I won't deny this. Even though I don't understand why people don't do proper research themselves and then notice that Tor itself is not at fault. I'm just not sure how this relates to your other arguments. Just because something has a bad reputation that automatically leads to fewer rights?

Except their actions didn't only affect the anonymity of "pedophiles and drug sites". It affected everyone that made use of those compromised relays. Not cool.

Maybe every prosecution where we *know* they gained information from this was against pedos and drug sites, but we know the US government uses illegally obtained information to create investigations and cover up their sources.

http://mobile.reuters.com/article/idUSBRE97409R20130805

Bypassing the fourth amendment undermines public trust, and they're spending extravagant amounts of tax money to orchestrate a cyber attack to do that. The FBI is perfectly able to investigate crimes within the scope of the law, and they've been doing that successfully for a very long time. Behaving in this way is harmful to their own mission.

Also, Tor is a tool, and can be used for many purposes. If someone commits a murder with a hammer, would you blame the tool manufacturer for making weapons?

This is garbage. If I put a lock on my door that is breakable and then the FBI come and break into my house with out a warrant, the FBI are in the wrong, not the lock maker. You sound like an idiot when you make such blatantly dumb arguments.

You have to be dumber than a bag of nails to have just said what you said.

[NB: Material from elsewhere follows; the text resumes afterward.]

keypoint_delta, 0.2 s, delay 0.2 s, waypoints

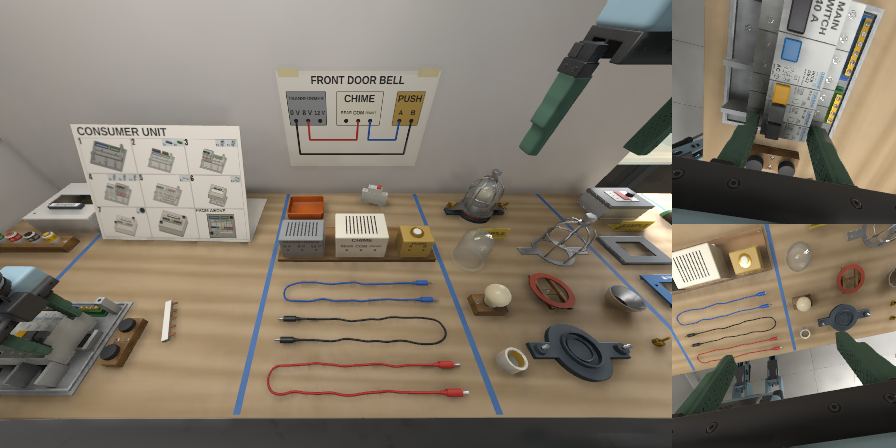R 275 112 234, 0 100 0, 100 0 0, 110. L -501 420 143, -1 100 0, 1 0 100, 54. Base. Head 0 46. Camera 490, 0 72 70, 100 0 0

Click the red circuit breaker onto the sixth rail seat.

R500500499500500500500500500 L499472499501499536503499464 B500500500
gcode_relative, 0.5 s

Try reading next time.

You say Tor is getting a bad reputation for its criminal infestation. You fail to realize that the problem is not technology. That criminal infestation you are talking about such as the ones you mention are social problems not technological ones.

I wish some CMU students, faculty, or alumni would start a petition demanding that the university return this dirty money, or at least donate the same amount to The Tor Project.

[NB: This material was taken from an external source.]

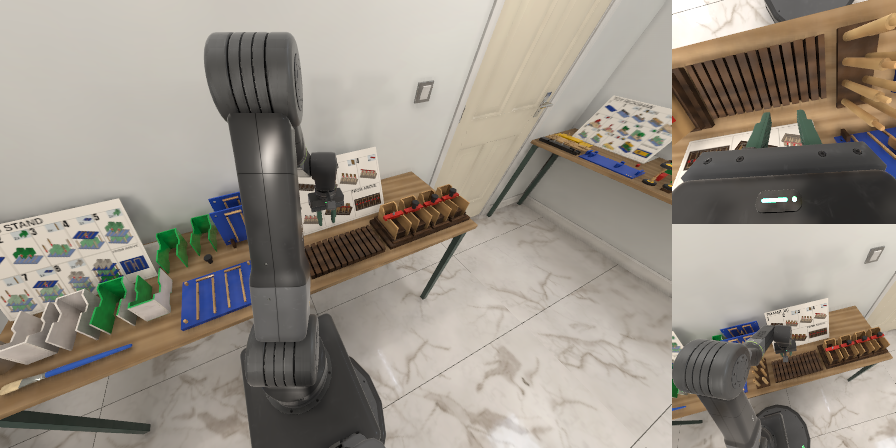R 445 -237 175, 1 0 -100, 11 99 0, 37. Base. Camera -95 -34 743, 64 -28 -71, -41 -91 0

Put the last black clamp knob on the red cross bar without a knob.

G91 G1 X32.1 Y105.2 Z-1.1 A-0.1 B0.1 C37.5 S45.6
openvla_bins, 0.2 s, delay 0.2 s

the boards heads should roll on this disgusting people, am sure FBI could have social engineered the child abusers and catch them anyway.

There is a difference between reparations and repentants. You shouldn't ask them to support TOR, but rather just admit activity and refuse to participate in the future.

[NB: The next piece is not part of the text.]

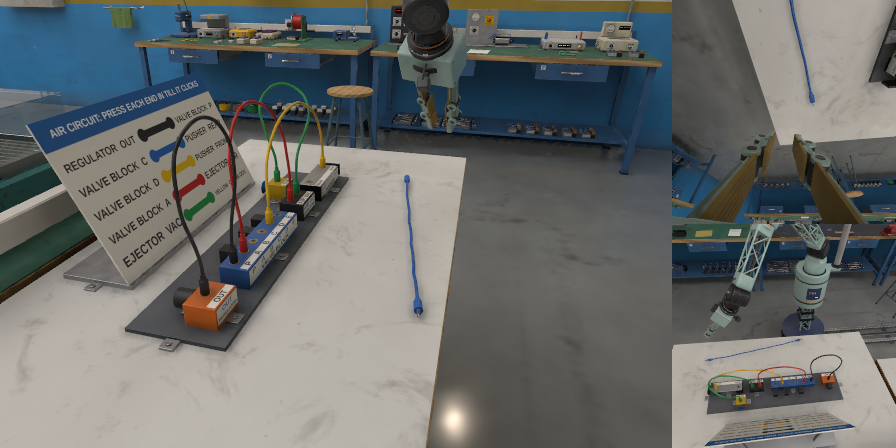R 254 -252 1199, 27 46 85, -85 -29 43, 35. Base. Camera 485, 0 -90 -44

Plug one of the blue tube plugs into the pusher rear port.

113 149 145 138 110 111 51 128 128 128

All fair points, but this post equates CERT/SEI, which is where this work was allegedly done, with Carnegie Mellon and that is a bit misleading. CERT/SEI are not academic department, but a semi-autonomous FFRDC within CMU. This is somewhat similar to the relationship between JHU APL and Johns Hopkins, MIT Lincoln Lab with MIT, GTRC with Georgia Tech...

Whether universities should host and support such centers is a matter of debate (e.g., in 1970, SRI became completely independent from Stanford), but equating directly these centers with traditional academic research departments is quite a shortcut.

> I wish some CMU students, faculty, or alumni would...

...contribute back to Tor, improving any weakness they found. great security research there.

It was probably not CMU per se, but CMU's Software Engineering Institute (https://www.sei.cmu.edu/), which specifically works with defense agencies, government organizations, and the intelligence community (with the private sector as something of an afterthought). The SEI seems to be exempt from the usual research ethics review process due to the nature of their connections (an org that has and uses a SCIF tends to be able to get some exceptions to the usual processes). If anything, it was probably a "We need this, we'll pay you to do it, get to work" kind of deal.

Like most FFRDCs, CERT/SEI will basically take as much money as they can regardless of ethics or ability to deliver on contracts.

Dear 'anonymous' authors of the comments above, your names, addresses and social security numbers have been forwarded to the CMU principal for immediate academic suspension.

- FBI

Well, I used Tor Browser for commenting ;)

Can CERT/SEI be sued for illegal wiretapping ?

Seems like Institutional Review Boards would be a good way to have recourse for these kinds of things. If the Institutional Review Board makes an error they are liable. Pretty straight-forward. Maybe have a list-of-suggested-guidelines for IRBs.